The long and short of it is that Picnic and similar ZK proof systems provide a second direction for building signatures out of hash functions. The cost of these signatures is still quite large — hundreds of kilobytes. But future improvements in the technique could substantially reduce this size.

Epilogue: the boring security details

If you recall a bit earlier in this article, I spent some time describing the security properties of hash functions. This wasn’t just for show. You see, the security of a hash-based signature depends strongly on which properties a hash function is able to provide.

(And by implication, the insecurity of a hash-based signature depends on which properties of a hash function an attacker has managed to defeat.)

Most original papers discussing hash-based signatures generally hang their security arguments on the preimage-resistance of the hash function. Intuitively, this seems pretty straightforward. Let’s take the Lamport signature as an example. Given a public key element pk^{0}_1 = H(sk^{0}_1), an attacker who is able to compute hash preimages can easily recover a valid secret key for that component of the signature.

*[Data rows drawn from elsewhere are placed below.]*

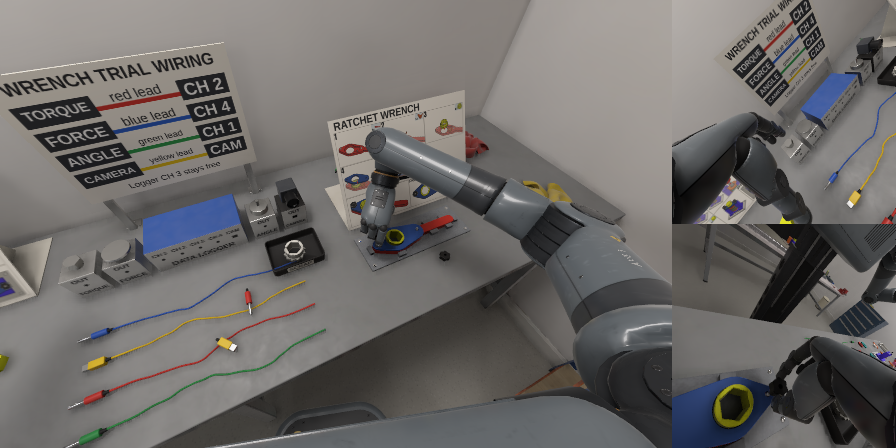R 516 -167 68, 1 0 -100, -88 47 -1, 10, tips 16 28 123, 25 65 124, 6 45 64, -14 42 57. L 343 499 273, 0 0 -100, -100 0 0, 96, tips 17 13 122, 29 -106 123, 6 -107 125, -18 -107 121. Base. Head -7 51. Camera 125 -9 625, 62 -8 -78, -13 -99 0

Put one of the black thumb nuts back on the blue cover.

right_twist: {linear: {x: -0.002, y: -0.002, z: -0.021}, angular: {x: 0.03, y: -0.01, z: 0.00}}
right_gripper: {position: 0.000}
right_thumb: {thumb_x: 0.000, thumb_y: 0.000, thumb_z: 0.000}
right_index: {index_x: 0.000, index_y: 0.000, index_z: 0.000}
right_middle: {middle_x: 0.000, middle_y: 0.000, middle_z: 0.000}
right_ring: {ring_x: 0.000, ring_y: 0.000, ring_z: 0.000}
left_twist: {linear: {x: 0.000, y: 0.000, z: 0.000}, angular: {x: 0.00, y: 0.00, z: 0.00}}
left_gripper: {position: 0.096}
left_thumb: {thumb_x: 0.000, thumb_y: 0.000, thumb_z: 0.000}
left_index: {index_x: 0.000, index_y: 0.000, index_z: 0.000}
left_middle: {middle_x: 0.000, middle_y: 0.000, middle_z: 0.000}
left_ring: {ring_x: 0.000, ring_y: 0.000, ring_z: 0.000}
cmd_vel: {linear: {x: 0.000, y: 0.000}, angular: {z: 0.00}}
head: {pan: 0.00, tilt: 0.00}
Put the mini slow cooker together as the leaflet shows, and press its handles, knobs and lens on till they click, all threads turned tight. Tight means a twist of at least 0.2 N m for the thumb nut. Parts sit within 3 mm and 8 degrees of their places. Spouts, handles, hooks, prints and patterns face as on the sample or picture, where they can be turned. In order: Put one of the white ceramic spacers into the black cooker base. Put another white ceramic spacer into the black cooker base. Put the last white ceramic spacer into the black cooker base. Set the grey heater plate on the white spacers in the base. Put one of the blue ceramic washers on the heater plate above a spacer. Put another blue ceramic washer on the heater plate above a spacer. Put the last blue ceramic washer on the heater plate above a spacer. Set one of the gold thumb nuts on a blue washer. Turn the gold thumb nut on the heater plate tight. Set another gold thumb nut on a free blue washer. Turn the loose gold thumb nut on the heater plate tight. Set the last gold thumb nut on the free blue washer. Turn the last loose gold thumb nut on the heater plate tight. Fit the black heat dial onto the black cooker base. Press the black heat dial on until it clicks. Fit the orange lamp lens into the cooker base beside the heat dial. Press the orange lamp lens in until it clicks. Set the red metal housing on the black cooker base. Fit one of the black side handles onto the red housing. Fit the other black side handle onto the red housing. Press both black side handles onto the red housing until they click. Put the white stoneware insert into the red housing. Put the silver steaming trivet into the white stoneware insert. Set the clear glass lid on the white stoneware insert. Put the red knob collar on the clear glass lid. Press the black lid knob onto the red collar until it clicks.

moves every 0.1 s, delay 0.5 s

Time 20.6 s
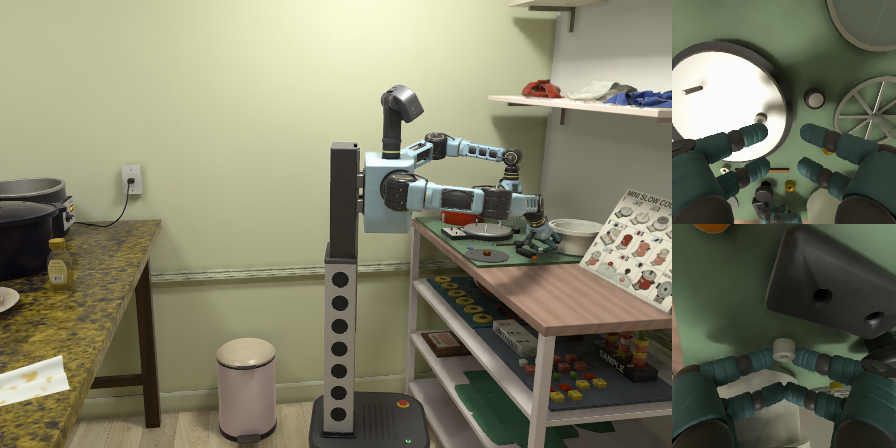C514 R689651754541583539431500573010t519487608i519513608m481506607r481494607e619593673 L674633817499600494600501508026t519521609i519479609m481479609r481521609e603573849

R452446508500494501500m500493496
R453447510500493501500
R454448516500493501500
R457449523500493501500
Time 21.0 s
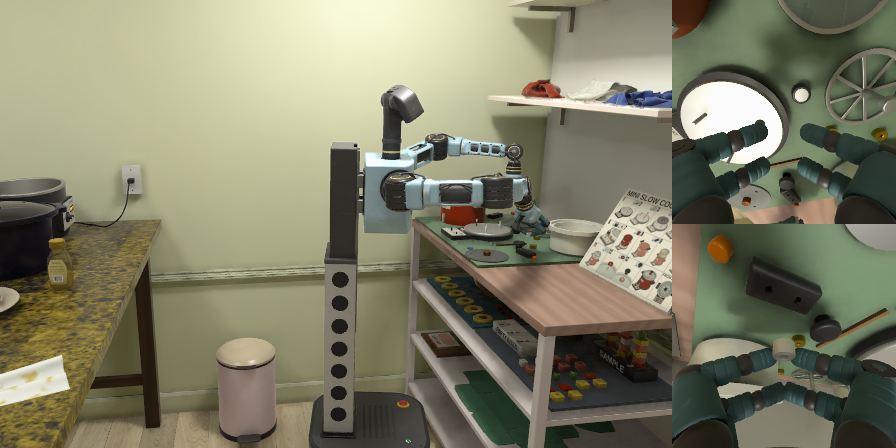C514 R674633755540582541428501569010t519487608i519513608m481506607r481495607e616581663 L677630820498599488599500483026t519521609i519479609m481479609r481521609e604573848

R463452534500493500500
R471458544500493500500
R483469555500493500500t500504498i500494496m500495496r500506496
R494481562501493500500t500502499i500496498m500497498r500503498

This attack obviously renders the scheme insecure.

However, this argument considers only the case where an attacker has the public key but has not yet seen a valid signature. In this case the attacker has a bit more information. They now have (for example) both the public key and a portion of the secret key: pk^{0}_1 = H(sk^{0}_1) and sk^{0}_1. If such an attacker can find a second pre-image for the public key pk^{0}_1 she can’t sign a different message. But she has produced a new signature. In the strong definition of signature security (SUF-CMA) this is actually considered a valid attack. So SUF-CMA requires the slightly stronger property of second-preimage resistance.

Of course, there’s a final issue that crops up in most practical uses of hash-based signature schemes. You’ll notice that the description above assumes that we’re signing 256-bit messages. The problem with this is that in real applications, many messages are longer than 256 bits. As a consequence, most people use the hash function H() to first hash the message as D = H(M) and then the sign the resulting value D instead of the message.

This leads to a final attack on the resulting signature scheme, since the existential unforgeability of the scheme now depends on the collision-resistance of the hash function. An attacker who can find two different messages M_1 \ne M_2 such that H(M_1) = H(M_2) has now found a valid signature on two different messages. This leads to a trivial break of EUF-CMA security.